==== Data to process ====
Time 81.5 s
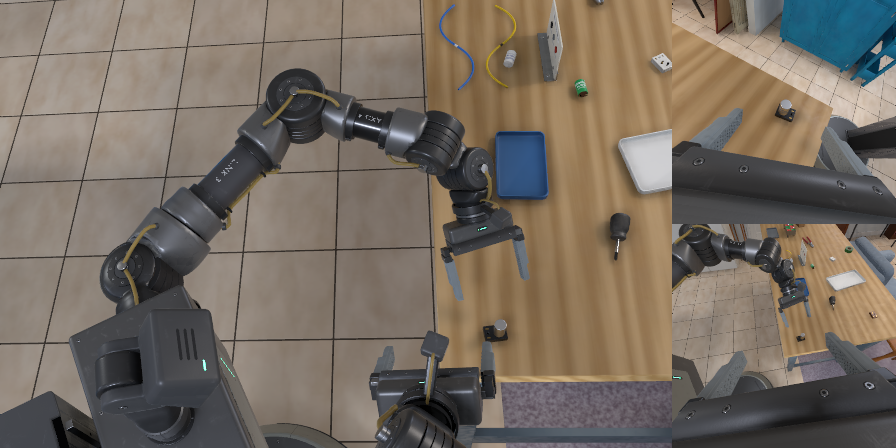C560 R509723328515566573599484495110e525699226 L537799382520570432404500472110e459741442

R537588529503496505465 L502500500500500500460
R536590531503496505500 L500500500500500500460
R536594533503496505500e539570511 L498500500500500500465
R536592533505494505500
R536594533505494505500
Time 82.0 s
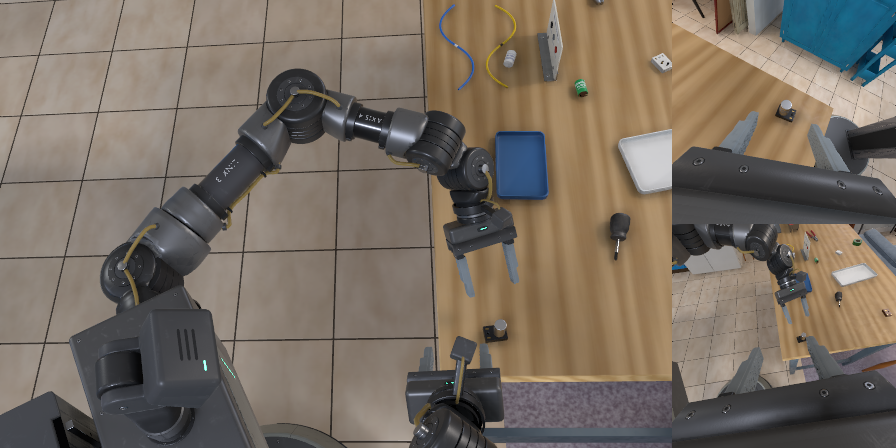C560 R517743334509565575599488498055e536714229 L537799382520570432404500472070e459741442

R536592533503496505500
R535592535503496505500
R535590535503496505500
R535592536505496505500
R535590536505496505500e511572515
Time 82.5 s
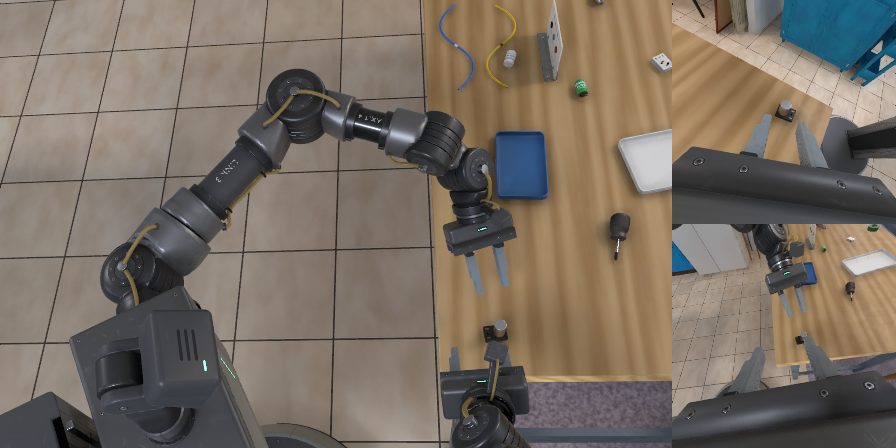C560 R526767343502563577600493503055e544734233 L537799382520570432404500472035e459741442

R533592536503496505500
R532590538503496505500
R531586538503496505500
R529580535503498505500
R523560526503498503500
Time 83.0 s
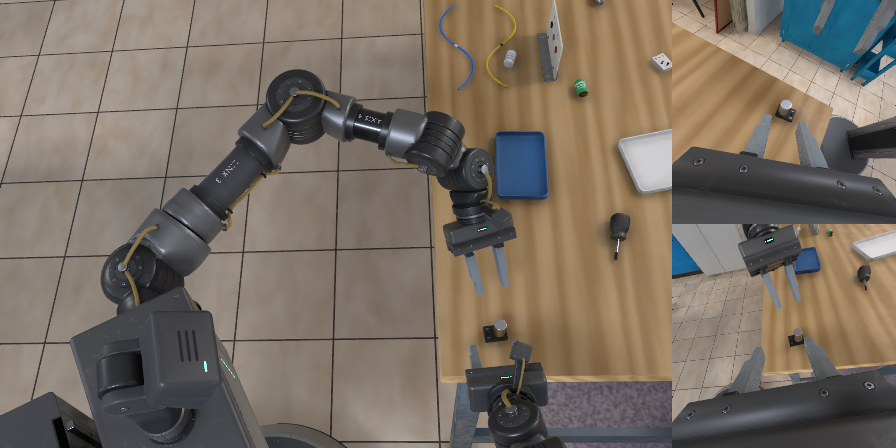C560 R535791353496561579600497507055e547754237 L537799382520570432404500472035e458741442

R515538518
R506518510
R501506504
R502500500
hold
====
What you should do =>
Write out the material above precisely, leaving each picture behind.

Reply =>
Time 81.5 s
C560 R509723328515566573599484495110e525699226 L537799382520570432404500472110e459741442

R537588529503496505465 L502500500500500500460
R536590531503496505500 L500500500500500500460
R536594533503496505500e539570511 L498500500500500500465
R536592533505494505500
R536594533505494505500
Time 82.0 s
C560 R517743334509565575599488498055e536714229 L537799382520570432404500472070e459741442

R536592533503496505500
R535592535503496505500
R535590535503496505500
R535592536505496505500
R535590536505496505500e511572515
Time 82.5 s
C560 R526767343502563577600493503055e544734233 L537799382520570432404500472035e459741442

R533592536503496505500
R532590538503496505500
R531586538503496505500
R529580535503498505500
R523560526503498503500
Time 83.0 s
C560 R535791353496561579600497507055e547754237 L537799382520570432404500472035e458741442

R515538518
R506518510
R501506504
R502500500
hold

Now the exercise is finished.